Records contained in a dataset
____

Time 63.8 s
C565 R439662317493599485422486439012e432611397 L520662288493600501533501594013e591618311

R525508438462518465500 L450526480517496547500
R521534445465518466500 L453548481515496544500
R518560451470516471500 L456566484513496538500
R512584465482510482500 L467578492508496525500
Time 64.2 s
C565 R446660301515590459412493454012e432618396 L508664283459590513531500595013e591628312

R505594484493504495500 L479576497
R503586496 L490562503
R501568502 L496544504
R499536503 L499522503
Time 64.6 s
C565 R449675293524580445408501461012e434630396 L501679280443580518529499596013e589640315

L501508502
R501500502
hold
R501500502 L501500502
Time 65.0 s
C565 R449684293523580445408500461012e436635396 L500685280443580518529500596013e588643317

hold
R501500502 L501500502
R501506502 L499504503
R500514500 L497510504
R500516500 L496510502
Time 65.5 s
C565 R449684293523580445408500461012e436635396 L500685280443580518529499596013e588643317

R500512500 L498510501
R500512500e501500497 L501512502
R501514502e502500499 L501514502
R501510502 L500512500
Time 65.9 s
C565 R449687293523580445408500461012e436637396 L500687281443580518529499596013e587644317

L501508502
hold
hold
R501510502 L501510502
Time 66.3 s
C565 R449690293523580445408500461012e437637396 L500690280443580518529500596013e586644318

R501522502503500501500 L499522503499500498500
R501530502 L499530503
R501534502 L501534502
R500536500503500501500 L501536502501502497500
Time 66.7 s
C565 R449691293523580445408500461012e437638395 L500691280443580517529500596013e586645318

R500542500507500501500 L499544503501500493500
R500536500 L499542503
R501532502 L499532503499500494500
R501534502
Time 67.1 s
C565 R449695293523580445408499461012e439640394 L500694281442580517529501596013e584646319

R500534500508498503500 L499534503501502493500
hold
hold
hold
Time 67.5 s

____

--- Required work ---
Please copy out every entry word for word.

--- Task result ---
Time 63.8 s
C565 R439662317493599485422486439012e432611397 L520662288493600501533501594013e591618311

R525508438462518465500 L450526480517496547500
R521534445465518466500 L453548481515496544500
R518560451470516471500 L456566484513496538500
R512584465482510482500 L467578492508496525500
Time 64.2 s
C565 R446660301515590459412493454012e432618396 L508664283459590513531500595013e591628312

R505594484493504495500 L479576497
R503586496 L490562503
R501568502 L496544504
R499536503 L499522503
Time 64.6 s
C565 R449675293524580445408501461012e434630396 L501679280443580518529499596013e589640315

L501508502
R501500502
hold
R501500502 L501500502
Time 65.0 s
C565 R449684293523580445408500461012e436635396 L500685280443580518529500596013e588643317

hold
R501500502 L501500502
R501506502 L499504503
R500514500 L497510504
R500516500 L496510502
Time 65.5 s
C565 R449684293523580445408500461012e436635396 L500685280443580518529499596013e588643317

R500512500 L498510501
R500512500e501500497 L501512502
R501514502e502500499 L501514502
R501510502 L500512500
Time 65.9 s
C565 R449687293523580445408500461012e436637396 L500687281443580518529499596013e587644317

L501508502
hold
hold
R501510502 L501510502
Time 66.3 s
C565 R449690293523580445408500461012e437637396 L500690280443580518529500596013e586644318

R501522502503500501500 L499522503499500498500
R501530502 L499530503
R501534502 L501534502
R500536500503500501500 L501536502501502497500
Time 66.7 s
C565 R449691293523580445408500461012e437638395 L500691280443580517529500596013e586645318

R500542500507500501500 L499544503501500493500
R500536500 L499542503
R501532502 L499532503499500494500
R501534502
Time 67.1 s
C565 R449695293523580445408499461012e439640394 L500694281442580517529501596013e584646319

R500534500508498503500 L499534503501502493500
hold
hold
hold
Time 67.5 s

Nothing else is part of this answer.